Monozygotic twins have the same genes, and the refractive state is consistent between them. With this characteristic, different treatment measures are adopted clinically between twins. The effectiveness of treatment factors has been studied. For example, in the observation and study of the popular methods of myopia progression control, we can use identical twins.
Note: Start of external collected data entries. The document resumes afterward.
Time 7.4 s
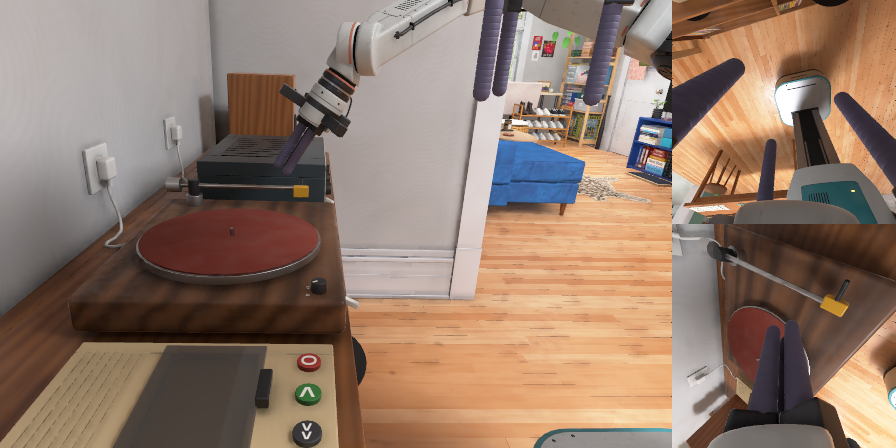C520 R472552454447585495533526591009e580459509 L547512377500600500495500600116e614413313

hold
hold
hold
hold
The sample size of this paper is really small because there are few such clinical patients. However, the results of this paper show that the dominant eye is highly correlated with heredity, which is not consistent with the previous literature.

In addition, we found that there are great differences in diopter between different twins, indicating that the acquired factors of myopia are greater, and we need to strengthen the prevention and control of myopia after birth.